Stability AI Unveils Compact, High-Efficiency Language Model: Stable LM 2 1.6B

2024-01-22

Stability AI has released Stable LM 2 1.6B, the first model in their new series of multilingual models. This model is compact, yet highly capable in various natural language tasks, making it an essential tool for developers.

The model was pretrained on a filtered dataset of 20 trillion word chunks from open-source large-scale datasets (supplemented with multilingual data from CulturaX) using 512 AWS A100 40GB GPUs (AWS P4d instances). It can smoothly handle English, Spanish, German, Italian, French, Portuguese, and Dutch. Stability AI states that the model architecture incorporates new algorithms in language modeling, striking a balance between speed and performance while allowing for faster training and iteration.

In the field of small-scale language models, Stable LM 2 1.6B stands out.

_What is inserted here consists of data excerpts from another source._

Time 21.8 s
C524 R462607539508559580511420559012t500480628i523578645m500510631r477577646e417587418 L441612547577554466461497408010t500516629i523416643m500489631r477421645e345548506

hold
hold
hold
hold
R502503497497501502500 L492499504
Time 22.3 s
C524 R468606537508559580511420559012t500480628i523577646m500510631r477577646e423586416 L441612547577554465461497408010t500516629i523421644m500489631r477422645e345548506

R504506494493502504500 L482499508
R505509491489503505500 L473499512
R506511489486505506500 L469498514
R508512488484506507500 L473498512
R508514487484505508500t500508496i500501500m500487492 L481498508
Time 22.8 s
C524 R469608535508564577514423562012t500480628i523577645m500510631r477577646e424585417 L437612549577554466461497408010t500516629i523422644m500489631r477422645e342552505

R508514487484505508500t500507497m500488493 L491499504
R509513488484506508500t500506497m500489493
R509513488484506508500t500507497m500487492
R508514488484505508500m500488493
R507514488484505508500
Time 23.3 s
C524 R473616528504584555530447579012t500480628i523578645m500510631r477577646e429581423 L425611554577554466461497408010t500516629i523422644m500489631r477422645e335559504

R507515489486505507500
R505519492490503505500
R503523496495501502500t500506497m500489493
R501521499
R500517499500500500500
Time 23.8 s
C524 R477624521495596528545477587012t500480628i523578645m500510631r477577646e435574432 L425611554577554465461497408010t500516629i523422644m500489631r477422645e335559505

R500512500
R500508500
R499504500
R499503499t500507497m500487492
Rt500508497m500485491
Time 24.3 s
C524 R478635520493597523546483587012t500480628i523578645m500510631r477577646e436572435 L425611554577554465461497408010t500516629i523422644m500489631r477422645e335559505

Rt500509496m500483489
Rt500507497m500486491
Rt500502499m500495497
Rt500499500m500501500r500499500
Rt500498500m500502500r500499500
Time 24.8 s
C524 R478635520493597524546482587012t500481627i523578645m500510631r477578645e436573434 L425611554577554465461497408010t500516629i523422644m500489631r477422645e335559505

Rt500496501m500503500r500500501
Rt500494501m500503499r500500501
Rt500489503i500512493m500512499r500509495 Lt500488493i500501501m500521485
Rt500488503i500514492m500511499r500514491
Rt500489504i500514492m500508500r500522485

Benchmark test results demonstrate that it achieves state-of-the-art results for a model with less than 2 billion parameters. It outperforms models such as Microsoft's Phi-1.5 (1.3B), TinyLlama 1.1B, and Falcon 1B in most tasks on the Open LLM Leaderboard.

Thanks to its multilingual data, Stable LM 2 also exhibits higher accuracy on translation datasets from companies like ARC, HellaSwag, and TruthfulQA. Furthermore, its performance on MT Bench further showcases its capabilities, as it delivers competitive results comparable to larger models, if not better.

One of the most appealing aspects of Stable LM 2 1.6B is its compact size and speed. This means reduced hardware requirements for training and deployment. However, it is important to note that smaller models also have some drawbacks, such as increased hallucinations and decreased inference/other burst capabilities.

Stability AI has released both the base model and instruction-adjusted versions. The company also provides the last checkpoint before pretraining cooling and optimizer states. This transparency is a great advantage for developers who wish to fine-tune and experiment with the model. The company plans to publish a technical report that will provide more details on the data and training procedures.